System Description

The system consists of 36 compute nodes, a frontend node for accessing the system, and an IBM Elastic Storage system.

Summary

  • Compute nodes: 36

  • CPU cores: 4608

  • Memory: 60 TiB

  • Storage: 1 PiB

  • Interconnect: 100 Gbps InfiniBand EDR

Compute nodes

4x Lenovo ThinkSystem SR645 (called hm1 in Slurm)

  • 4096 GB DDR4-2400 LRDIMM

  • 2x AMD EPYC 7742 64-Core @ 2.25Ghz

  • 480 GB SSD

  • 7.68 TB NVMe (only two nodes)

10x Dell PowerEdge R6525 (called hm2 in Slurm)

  • 1024 GB DDR4-2933

  • 2x AMD EPYC 7713 64-Core @ 2.0Ghz

  • 480 GB SSD

22x Lenovo ThinkSystem SR645 V3 (called hm3 in Slurm)

  • 1536 GB DDR5-4800

  • 2x AMD EPYC 9534 64-Core @ 2.45Ghz

  • 480 GB SSD

Frontend

Lenovo ThinkSystem SR645

  • 128 GB DDR4-2933

  • 2x AMD EPYC 7282 16-Core @ 2.8Ghz

  • 480 GB SSD

Network

The InfiniBand network is configured as a fat tree, with the compute nodes being connected to two different leaf switches.

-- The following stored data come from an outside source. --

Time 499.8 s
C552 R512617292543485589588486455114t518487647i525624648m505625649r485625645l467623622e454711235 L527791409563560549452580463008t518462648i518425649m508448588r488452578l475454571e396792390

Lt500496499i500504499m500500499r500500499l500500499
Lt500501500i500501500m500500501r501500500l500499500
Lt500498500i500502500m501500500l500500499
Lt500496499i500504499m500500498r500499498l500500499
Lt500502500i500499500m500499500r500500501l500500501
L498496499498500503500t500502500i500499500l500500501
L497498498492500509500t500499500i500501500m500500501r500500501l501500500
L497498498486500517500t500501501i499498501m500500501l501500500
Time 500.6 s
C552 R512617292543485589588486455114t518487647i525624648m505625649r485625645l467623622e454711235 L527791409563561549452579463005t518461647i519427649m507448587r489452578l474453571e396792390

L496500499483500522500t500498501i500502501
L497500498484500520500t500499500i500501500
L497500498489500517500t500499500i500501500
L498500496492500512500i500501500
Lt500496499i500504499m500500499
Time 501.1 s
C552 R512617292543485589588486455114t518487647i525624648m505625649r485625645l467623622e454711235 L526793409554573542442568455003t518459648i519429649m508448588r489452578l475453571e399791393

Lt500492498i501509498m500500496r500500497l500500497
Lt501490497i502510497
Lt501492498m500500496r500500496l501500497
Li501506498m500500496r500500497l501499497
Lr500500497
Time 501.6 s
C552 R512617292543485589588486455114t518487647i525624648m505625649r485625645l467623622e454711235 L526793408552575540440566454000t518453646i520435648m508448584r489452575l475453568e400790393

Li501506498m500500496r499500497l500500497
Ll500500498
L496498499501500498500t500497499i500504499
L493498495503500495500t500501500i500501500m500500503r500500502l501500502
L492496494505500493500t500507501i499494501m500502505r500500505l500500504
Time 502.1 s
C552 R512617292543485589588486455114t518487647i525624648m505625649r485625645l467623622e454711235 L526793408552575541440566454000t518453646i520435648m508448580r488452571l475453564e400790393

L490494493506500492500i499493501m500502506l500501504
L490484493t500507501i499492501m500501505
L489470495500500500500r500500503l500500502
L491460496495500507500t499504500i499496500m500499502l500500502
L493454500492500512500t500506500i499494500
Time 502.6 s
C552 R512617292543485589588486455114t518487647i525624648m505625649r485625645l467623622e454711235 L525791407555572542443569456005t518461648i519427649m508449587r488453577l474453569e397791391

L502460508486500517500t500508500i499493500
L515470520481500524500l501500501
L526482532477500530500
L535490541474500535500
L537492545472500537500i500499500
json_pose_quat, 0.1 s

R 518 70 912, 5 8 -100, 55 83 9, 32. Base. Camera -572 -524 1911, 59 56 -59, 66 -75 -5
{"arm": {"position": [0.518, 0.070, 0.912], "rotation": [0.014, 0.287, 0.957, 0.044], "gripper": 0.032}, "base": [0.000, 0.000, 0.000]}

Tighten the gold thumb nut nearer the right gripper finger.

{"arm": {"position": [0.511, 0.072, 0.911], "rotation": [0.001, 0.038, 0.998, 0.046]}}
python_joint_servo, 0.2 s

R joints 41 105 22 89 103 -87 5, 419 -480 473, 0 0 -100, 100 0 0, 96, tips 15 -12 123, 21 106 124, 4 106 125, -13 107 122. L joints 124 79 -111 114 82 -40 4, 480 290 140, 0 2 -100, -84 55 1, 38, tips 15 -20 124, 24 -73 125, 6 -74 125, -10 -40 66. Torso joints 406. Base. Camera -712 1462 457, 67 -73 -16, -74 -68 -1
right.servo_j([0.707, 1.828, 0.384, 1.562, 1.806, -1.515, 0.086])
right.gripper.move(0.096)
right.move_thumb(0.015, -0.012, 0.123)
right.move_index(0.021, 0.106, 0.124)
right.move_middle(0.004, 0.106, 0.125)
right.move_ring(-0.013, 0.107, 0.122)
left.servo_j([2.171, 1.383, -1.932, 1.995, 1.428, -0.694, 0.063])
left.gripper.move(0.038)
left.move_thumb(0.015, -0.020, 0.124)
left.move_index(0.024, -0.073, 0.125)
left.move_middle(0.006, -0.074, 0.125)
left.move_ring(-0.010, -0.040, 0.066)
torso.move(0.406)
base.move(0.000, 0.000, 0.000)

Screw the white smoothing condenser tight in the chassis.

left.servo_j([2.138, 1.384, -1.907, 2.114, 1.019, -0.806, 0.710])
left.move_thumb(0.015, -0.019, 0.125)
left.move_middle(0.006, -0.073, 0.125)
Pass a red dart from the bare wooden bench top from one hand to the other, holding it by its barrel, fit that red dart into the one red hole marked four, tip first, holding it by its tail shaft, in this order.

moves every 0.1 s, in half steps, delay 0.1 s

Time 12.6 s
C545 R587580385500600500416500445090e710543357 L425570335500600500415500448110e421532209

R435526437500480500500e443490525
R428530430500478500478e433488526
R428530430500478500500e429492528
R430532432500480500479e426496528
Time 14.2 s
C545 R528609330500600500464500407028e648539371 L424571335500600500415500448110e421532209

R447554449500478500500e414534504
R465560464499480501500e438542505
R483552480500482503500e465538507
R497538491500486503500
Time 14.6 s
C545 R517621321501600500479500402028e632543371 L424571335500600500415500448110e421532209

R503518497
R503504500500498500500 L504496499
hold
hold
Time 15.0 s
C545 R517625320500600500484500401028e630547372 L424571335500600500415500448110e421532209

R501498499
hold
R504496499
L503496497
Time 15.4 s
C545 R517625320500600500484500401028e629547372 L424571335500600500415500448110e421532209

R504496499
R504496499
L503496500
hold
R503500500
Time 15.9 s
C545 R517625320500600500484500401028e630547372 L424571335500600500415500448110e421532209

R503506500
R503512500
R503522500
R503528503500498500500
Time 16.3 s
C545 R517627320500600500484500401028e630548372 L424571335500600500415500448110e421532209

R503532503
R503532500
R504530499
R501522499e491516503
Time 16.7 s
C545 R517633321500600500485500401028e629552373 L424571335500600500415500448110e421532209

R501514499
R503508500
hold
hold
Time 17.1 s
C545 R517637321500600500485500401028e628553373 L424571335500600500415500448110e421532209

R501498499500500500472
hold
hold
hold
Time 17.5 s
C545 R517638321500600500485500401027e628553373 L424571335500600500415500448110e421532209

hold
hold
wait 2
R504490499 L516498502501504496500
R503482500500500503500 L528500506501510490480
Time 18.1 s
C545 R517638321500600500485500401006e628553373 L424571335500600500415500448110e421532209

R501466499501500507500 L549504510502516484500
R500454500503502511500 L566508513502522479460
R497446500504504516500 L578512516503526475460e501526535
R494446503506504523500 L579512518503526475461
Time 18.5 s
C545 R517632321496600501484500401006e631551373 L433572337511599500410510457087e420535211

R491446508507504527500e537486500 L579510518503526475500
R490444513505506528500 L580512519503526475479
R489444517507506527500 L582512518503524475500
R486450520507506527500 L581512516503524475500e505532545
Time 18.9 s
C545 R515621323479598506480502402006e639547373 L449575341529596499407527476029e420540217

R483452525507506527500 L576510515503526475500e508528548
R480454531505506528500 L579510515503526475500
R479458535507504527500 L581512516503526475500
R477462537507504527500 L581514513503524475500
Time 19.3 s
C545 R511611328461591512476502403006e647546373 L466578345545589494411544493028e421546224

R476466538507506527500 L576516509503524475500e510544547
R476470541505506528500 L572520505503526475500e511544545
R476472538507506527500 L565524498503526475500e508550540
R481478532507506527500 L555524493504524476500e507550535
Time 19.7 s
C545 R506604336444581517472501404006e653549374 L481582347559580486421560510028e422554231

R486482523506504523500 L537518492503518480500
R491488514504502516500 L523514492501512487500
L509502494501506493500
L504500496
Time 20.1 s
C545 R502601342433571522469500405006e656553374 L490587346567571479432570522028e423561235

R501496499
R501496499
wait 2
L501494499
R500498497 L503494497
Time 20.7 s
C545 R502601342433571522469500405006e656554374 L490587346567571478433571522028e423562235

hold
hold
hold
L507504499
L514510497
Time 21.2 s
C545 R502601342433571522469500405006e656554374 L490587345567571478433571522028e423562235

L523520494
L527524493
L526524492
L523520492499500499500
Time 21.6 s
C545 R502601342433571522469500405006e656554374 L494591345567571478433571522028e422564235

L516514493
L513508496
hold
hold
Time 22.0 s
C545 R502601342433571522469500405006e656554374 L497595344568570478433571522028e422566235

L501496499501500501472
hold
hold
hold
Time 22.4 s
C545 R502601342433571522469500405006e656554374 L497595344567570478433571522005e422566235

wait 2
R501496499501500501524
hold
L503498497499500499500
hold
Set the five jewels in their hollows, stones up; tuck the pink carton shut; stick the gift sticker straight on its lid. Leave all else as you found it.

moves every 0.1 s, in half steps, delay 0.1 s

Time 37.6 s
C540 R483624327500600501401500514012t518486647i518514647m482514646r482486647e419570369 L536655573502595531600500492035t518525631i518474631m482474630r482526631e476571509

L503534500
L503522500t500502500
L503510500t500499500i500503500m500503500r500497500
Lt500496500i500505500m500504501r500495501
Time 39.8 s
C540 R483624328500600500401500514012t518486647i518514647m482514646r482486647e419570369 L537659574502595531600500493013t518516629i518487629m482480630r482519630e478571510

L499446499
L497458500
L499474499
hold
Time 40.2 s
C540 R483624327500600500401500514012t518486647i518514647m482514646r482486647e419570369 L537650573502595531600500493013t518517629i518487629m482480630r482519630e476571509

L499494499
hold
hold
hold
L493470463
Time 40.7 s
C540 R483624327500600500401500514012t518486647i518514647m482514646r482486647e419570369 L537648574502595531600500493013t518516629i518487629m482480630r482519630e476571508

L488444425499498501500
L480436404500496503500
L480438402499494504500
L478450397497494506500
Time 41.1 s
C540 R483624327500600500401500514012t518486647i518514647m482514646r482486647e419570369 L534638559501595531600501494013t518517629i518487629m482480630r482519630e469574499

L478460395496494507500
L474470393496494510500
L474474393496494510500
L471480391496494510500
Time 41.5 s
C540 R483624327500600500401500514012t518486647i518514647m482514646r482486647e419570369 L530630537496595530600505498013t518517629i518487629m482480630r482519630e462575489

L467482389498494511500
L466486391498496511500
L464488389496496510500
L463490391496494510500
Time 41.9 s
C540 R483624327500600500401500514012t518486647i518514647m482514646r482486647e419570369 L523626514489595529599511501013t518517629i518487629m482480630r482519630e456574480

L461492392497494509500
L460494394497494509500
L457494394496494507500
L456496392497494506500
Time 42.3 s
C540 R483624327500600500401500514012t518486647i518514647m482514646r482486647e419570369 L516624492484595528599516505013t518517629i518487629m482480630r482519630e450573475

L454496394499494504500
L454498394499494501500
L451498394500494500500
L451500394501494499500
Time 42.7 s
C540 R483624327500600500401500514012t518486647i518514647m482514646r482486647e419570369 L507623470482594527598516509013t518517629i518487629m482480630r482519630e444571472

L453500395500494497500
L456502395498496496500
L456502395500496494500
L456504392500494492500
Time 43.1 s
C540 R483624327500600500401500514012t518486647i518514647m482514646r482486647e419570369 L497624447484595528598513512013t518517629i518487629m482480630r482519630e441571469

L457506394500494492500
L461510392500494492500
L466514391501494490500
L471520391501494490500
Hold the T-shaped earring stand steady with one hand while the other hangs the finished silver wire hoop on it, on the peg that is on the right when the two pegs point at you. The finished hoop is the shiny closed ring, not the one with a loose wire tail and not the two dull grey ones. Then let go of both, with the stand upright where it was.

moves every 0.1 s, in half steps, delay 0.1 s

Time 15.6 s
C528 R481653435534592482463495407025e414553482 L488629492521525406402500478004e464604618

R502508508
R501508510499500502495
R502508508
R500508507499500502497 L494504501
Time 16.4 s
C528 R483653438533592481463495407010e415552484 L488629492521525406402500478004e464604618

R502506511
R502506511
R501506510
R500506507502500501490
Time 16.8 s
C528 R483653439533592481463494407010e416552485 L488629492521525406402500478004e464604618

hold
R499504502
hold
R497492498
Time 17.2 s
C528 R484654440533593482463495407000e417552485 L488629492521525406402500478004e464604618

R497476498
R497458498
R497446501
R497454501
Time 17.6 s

The hm1 and hm2 nodes are connected to the first leaf switch and the hm3 nodes are connected to the second one. The connection between the two leaf switches is oversubscribed, which means that jobs requiring high network throughput should be restricted to nodes on the same switch. Slurm will automatically try to select nodes on the same switch, but it will not force it.